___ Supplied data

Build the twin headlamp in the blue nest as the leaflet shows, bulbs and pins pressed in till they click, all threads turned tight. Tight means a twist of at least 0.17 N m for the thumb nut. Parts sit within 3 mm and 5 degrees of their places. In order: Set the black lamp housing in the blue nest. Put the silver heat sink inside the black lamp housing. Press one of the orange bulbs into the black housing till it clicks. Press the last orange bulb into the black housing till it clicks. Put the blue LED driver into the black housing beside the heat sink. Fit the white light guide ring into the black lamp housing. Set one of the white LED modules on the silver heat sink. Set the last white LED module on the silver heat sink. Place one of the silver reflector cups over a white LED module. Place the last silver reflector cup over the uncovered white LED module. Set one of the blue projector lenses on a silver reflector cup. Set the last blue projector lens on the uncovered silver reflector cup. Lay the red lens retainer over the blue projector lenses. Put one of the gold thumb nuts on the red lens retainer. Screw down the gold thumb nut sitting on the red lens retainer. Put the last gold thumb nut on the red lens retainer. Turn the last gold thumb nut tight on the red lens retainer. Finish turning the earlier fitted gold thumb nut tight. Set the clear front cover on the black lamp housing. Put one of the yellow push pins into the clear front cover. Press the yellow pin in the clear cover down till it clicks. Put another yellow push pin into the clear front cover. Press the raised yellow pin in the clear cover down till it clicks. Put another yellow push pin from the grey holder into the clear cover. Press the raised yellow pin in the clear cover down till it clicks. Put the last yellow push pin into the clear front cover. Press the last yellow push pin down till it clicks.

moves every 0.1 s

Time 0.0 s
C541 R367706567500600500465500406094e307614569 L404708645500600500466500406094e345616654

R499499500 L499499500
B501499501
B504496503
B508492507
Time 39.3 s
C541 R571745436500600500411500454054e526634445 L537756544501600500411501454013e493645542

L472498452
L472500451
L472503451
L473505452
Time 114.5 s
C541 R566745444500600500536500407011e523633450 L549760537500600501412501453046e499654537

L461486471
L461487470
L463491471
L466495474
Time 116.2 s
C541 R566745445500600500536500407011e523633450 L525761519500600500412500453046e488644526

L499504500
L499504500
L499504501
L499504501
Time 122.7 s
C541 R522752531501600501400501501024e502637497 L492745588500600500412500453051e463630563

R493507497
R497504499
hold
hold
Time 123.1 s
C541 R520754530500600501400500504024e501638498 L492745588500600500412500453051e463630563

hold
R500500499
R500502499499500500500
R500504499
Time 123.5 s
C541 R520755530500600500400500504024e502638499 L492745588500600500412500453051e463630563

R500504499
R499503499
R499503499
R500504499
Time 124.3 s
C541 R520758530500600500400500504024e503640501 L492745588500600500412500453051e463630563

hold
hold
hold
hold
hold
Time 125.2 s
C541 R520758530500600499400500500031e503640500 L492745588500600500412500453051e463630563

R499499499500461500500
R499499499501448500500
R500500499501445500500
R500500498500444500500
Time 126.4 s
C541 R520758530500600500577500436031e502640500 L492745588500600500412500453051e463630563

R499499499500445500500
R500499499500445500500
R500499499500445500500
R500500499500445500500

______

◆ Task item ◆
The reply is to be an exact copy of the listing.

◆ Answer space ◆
Build the twin headlamp in the blue nest as the leaflet shows, bulbs and pins pressed in till they click, all threads turned tight. Tight means a twist of at least 0.17 N m for the thumb nut. Parts sit within 3 mm and 5 degrees of their places. In order: Set the black lamp housing in the blue nest. Put the silver heat sink inside the black lamp housing. Press one of the orange bulbs into the black housing till it clicks. Press the last orange bulb into the black housing till it clicks. Put the blue LED driver into the black housing beside the heat sink. Fit the white light guide ring into the black lamp housing. Set one of the white LED modules on the silver heat sink. Set the last white LED module on the silver heat sink. Place one of the silver reflector cups over a white LED module. Place the last silver reflector cup over the uncovered white LED module. Set one of the blue projector lenses on a silver reflector cup. Set the last blue projector lens on the uncovered silver reflector cup. Lay the red lens retainer over the blue projector lenses. Put one of the gold thumb nuts on the red lens retainer. Screw down the gold thumb nut sitting on the red lens retainer. Put the last gold thumb nut on the red lens retainer. Turn the last gold thumb nut tight on the red lens retainer. Finish turning the earlier fitted gold thumb nut tight. Set the clear front cover on the black lamp housing. Put one of the yellow push pins into the clear front cover. Press the yellow pin in the clear cover down till it clicks. Put another yellow push pin into the clear front cover. Press the raised yellow pin in the clear cover down till it clicks. Put another yellow push pin from the grey holder into the clear cover. Press the raised yellow pin in the clear cover down till it clicks. Put the last yellow push pin into the clear front cover. Press the last yellow push pin down till it clicks.

moves every 0.1 s

Time 0.0 s
C541 R367706567500600500465500406094e307614569 L404708645500600500466500406094e345616654

R499499500 L499499500
B501499501
B504496503
B508492507
Time 39.3 s
C541 R571745436500600500411500454054e526634445 L537756544501600500411501454013e493645542

L472498452
L472500451
L472503451
L473505452
Time 114.5 s
C541 R566745444500600500536500407011e523633450 L549760537500600501412501453046e499654537

L461486471
L461487470
L463491471
L466495474
Time 116.2 s
C541 R566745445500600500536500407011e523633450 L525761519500600500412500453046e488644526

L499504500
L499504500
L499504501
L499504501
Time 122.7 s
C541 R522752531501600501400501501024e502637497 L492745588500600500412500453051e463630563

R493507497
R497504499
hold
hold
Time 123.1 s
C541 R520754530500600501400500504024e501638498 L492745588500600500412500453051e463630563

hold
R500500499
R500502499499500500500
R500504499
Time 123.5 s
C541 R520755530500600500400500504024e502638499 L492745588500600500412500453051e463630563

R500504499
R499503499
R499503499
R500504499
Time 124.3 s
C541 R520758530500600500400500504024e503640501 L492745588500600500412500453051e463630563

hold
hold
hold
hold
hold
Time 125.2 s
C541 R520758530500600499400500500031e503640500 L492745588500600500412500453051e463630563

R499499499500461500500
R499499499501448500500
R500500499501445500500
R500500498500444500500
Time 126.4 s
C541 R520758530500600500577500436031e502640500 L492745588500600500412500453051e463630563

R499499499500445500500
R500499499500445500500
R500499499500445500500
R500500499500445500500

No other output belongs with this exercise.